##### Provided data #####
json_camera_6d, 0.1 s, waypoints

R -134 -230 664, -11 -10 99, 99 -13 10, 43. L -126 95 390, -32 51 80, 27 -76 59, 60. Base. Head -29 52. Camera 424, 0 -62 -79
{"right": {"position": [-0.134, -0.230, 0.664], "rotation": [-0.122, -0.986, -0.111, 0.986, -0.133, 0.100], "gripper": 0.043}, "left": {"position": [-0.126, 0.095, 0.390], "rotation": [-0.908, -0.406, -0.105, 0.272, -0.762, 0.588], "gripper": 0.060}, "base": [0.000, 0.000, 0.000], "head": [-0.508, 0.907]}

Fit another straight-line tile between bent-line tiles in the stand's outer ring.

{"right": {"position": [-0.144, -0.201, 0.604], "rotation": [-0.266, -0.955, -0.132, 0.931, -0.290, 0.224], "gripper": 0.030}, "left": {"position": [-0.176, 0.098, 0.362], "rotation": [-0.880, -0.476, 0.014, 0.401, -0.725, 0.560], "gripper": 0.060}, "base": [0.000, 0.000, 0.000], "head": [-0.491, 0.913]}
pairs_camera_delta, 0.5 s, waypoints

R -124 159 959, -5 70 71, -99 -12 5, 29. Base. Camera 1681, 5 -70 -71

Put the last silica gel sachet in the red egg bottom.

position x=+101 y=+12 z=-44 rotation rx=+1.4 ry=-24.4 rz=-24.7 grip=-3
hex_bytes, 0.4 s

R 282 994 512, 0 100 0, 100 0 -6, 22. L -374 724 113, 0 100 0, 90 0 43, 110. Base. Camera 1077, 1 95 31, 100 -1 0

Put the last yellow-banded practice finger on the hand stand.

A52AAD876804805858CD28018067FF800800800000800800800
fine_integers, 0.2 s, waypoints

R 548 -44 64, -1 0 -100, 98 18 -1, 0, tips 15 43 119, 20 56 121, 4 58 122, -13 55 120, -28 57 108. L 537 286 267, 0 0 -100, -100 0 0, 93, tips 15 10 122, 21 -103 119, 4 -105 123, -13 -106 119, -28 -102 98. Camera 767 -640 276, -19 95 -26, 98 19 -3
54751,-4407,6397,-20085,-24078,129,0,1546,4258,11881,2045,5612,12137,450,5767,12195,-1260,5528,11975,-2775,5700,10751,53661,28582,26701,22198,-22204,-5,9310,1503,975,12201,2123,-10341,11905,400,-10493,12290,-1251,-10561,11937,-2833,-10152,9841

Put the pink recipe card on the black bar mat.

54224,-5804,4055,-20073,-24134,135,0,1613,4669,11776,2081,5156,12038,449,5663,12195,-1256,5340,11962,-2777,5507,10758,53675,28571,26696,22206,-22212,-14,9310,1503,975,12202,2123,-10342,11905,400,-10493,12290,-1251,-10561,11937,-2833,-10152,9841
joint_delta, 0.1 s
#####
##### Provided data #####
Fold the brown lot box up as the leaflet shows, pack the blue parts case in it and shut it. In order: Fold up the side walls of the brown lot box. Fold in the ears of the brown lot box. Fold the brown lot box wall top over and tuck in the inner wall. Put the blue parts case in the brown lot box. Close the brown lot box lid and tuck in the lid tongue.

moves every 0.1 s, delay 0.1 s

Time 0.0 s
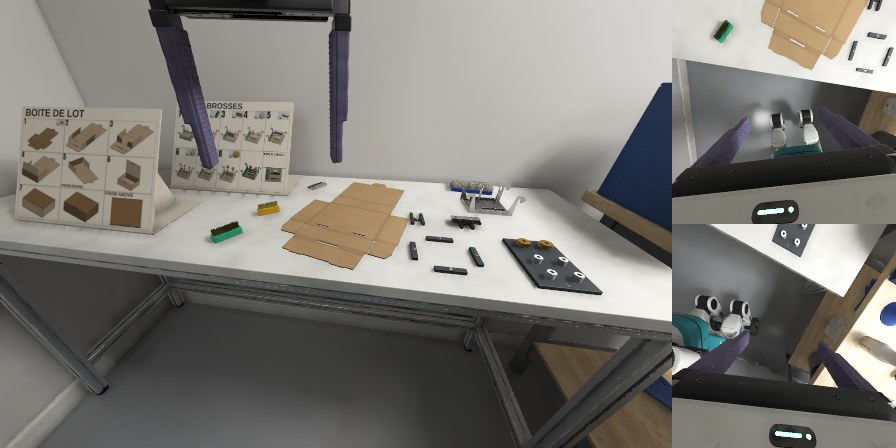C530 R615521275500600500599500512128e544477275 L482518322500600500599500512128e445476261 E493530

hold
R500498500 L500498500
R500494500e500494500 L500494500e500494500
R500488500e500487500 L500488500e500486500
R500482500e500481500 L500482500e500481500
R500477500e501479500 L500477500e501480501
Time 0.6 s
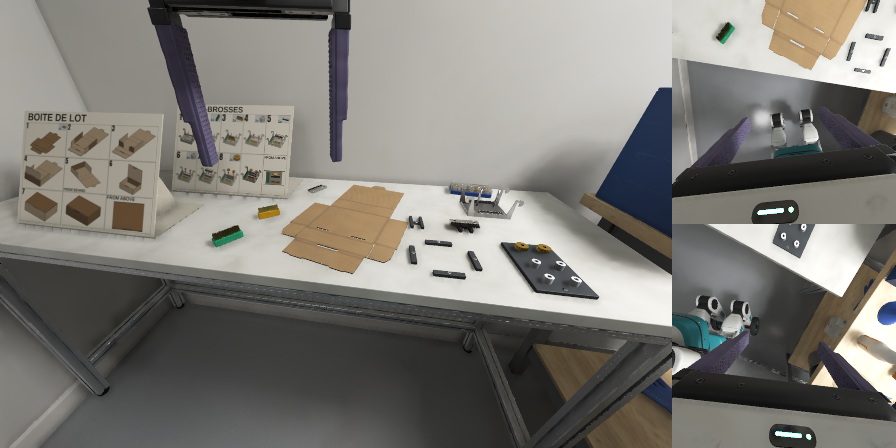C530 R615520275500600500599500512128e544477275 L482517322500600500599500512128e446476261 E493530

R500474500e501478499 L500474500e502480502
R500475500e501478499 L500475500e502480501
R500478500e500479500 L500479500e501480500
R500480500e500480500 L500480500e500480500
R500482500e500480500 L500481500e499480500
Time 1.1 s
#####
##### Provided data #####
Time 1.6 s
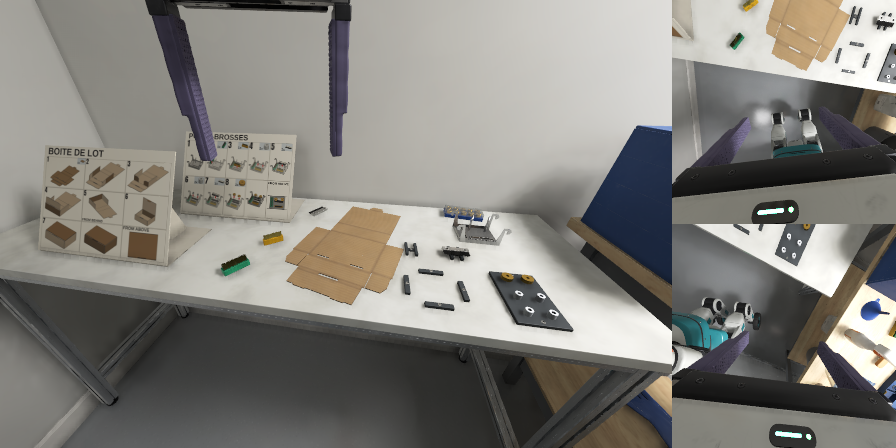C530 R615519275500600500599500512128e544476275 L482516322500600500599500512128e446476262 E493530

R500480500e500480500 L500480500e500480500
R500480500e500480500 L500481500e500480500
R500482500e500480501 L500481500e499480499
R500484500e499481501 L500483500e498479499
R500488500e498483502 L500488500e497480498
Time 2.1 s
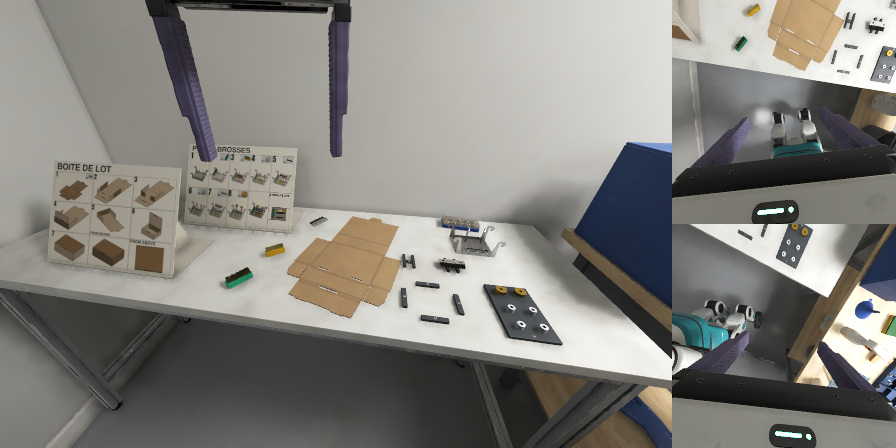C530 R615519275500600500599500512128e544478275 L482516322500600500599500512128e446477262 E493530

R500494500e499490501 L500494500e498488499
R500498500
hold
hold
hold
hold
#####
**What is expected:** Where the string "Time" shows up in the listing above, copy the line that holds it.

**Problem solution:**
Time 0.0 s
Time 0.6 s
Time 1.1 s
Time 1.6 s
Time 2.1 s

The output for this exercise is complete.